One of the “hot topics” in the professional organizing industry today is how to declutter in a planet-friendly manner. I’m pleased to say that professional organizers (and many junk haulers, for that matter) are focused on doing what we can to minimize the number of items going into landfills by providing alternatives for recycling, upcycling, and otherwise reusing. Today I’d like to offer one specific idea for reducing the amount of clutter in your home that is both free and green. Specifically, I am encouraging you to “use it up.”
By “use it up” I simply mean squeezing out the remaining portion of usefulness of items you own until they no longer have value. Exactly how this is done will depend on the item, but it many cases, doing so will have two benefits:
- It will ease any guilt you might have about letting go because the item will no longer have purpose and/or worth.
- There will be physically less of the item to dispose of, minimizing the impact of its disposal.
You may think that there are few items in your space which might qualify for this approach, but I imagine there are more than quickly come to mind. Here is a list of candidates in your space that you might be able to “use up.”
Items to “Use Up”
Small portions of cereal in the bottom of large boxes. You might even be able to combine them into one serving, depending on their flavor.
Snack bags you have brought back from airplane flights, parties, or other events that have fallen to the back of a drawer or shelf. Pull them out and eat them up.
Leftovers that are crowding your refrigerator. Pull them all out one night and let family members “choose their own meal” from whatever is there.
Frozen food you can’t identify. Thaw it and figure out what it is. Then make a plan to cook it up. (If the food is no longer good, let it go.)
Bottles of wine and spirits that have accumulated in your liquor cabinet. Drink it yourself or have friends over for a cocktail party. If you uncork a bottle that tastes bad, dump it and recycle the bottle.
Frosting and other decorating supplies. While it is nice to have a few supplies on hand for that last minute need, most people have dribs and drabs of sprinkles, frostings, food coloring, and other food décor that is taking up space in the kitchen. Depending on how frequently you bake, these might hang around for years. Pull out your stash and do a little baking. Maybe a single batch of cookies or cupcakes will provide the perfect way to clear it out. Let the kids decorate to their hearts’ content, and then the containers will be empty and easy to recycle.
Paper plates, cups, napkins, chopsticks, and plastic cutlery from take-out or past events (e.g., holidays or birthday parties). We tend to hold onto items like these thinking we will use them in the future, but then we never do. One idea for using them up is to have a “mismatched” meal (or two, or three…) where you use the various pieces. Another strategy is to place these supplies in with your regular dishes so you will grab them – and hence use them – without having to think about it. I once used up an old box of plastic knives by simply putting one out each night to butter my toast the following morning. In two weeks, they were gone!

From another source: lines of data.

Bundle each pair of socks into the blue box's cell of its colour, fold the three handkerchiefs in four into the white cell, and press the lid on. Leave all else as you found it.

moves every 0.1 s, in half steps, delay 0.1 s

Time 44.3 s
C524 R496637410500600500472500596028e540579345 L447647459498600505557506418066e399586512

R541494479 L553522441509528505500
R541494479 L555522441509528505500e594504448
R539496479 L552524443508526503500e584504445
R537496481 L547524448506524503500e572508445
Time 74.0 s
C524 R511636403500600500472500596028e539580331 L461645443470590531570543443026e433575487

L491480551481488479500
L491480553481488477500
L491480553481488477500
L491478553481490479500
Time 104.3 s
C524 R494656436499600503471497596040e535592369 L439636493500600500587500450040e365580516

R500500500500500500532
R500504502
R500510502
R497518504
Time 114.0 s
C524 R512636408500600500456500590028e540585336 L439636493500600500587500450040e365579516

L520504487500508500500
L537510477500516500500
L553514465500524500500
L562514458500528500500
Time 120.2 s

Candles, particularly those that have been burned but aren’t “finished.” Light candles at dinner (or breakfast, or at your desk, or around the bathtub…) until they have burned down to the point that they are garbage.

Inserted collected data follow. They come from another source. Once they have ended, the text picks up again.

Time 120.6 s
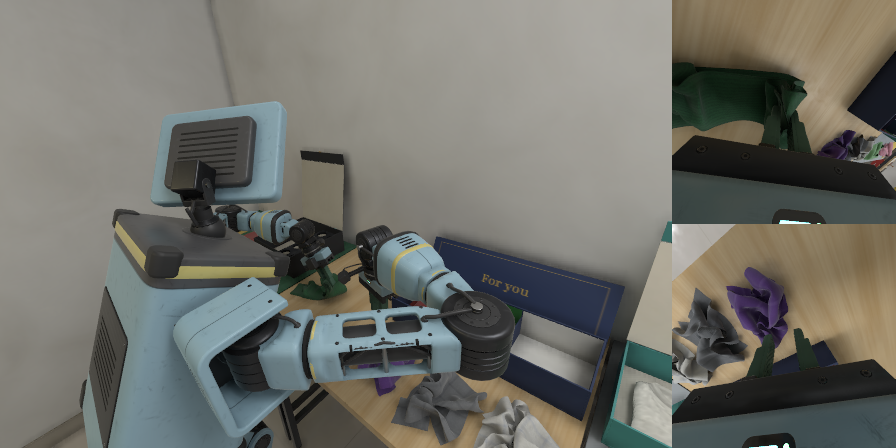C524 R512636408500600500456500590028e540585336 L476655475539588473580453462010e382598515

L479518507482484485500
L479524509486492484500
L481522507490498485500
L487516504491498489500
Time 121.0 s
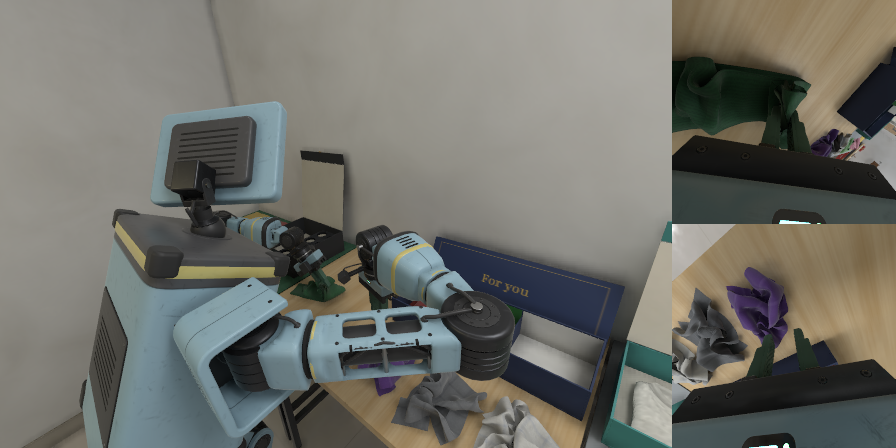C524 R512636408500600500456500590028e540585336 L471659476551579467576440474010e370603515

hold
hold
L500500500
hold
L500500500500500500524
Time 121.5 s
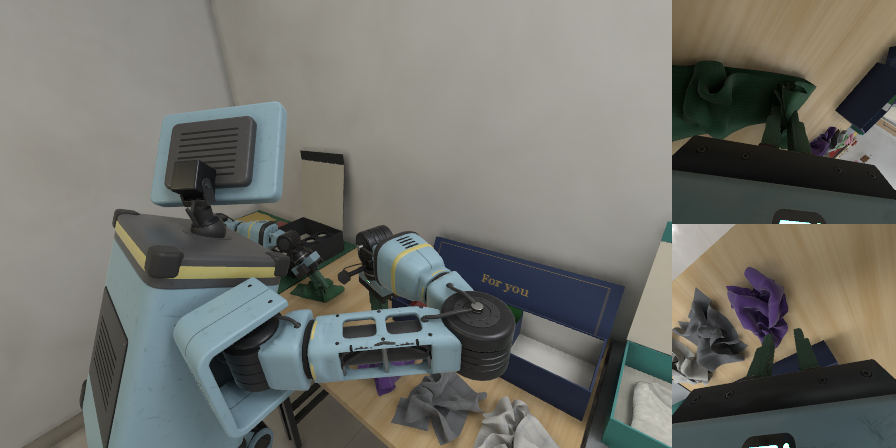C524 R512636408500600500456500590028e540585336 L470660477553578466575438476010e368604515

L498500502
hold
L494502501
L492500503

Half-read books. Many people start books, read a chapter or two, and then put the book on the shelf. Pull those books out and read them. Or, if you think, “I didn’t really like this book and don’t want to finish it,” then go ahead and donate it. You probably won’t like it more the second time around.
Bubble bath/bath bombs/bath oil/body wash/special lotion/fancy soap/special shaving cream. These items are often received as gifts, and our tendency is to stash them away for a “special” time. Then we forget about them. Dig through your bathroom and pull these out. Put them where you will use them. Haven’t taken a bath in years? Either indulge this week, or feel free to donate the ones that are unopened and still good.
Lipstick. I know we are all wearing masks, and as a result, lipstick may be piling up. Or, perhaps you got a “free sample” of lipstick (or other makeup) that you don’t really love. If you hate it, definitely pitch it. If it’s just ok, use it up when you are out and about for functional purposes (as opposed to a big date). It still moisturizes your lips, right?
Perfume and cologne. This is another item we tend to collect and keep for special occasions. Unfortunately, perfume has a shelf life (on average, around 3-5 years). Why not simply wear perfume every day? You can find scents you love for different kinds of settings, such as one for work and another for evenings out. There is even some evidence to suggest that scents can help us store and recall information, such as when studying for a test or presentation. Who know?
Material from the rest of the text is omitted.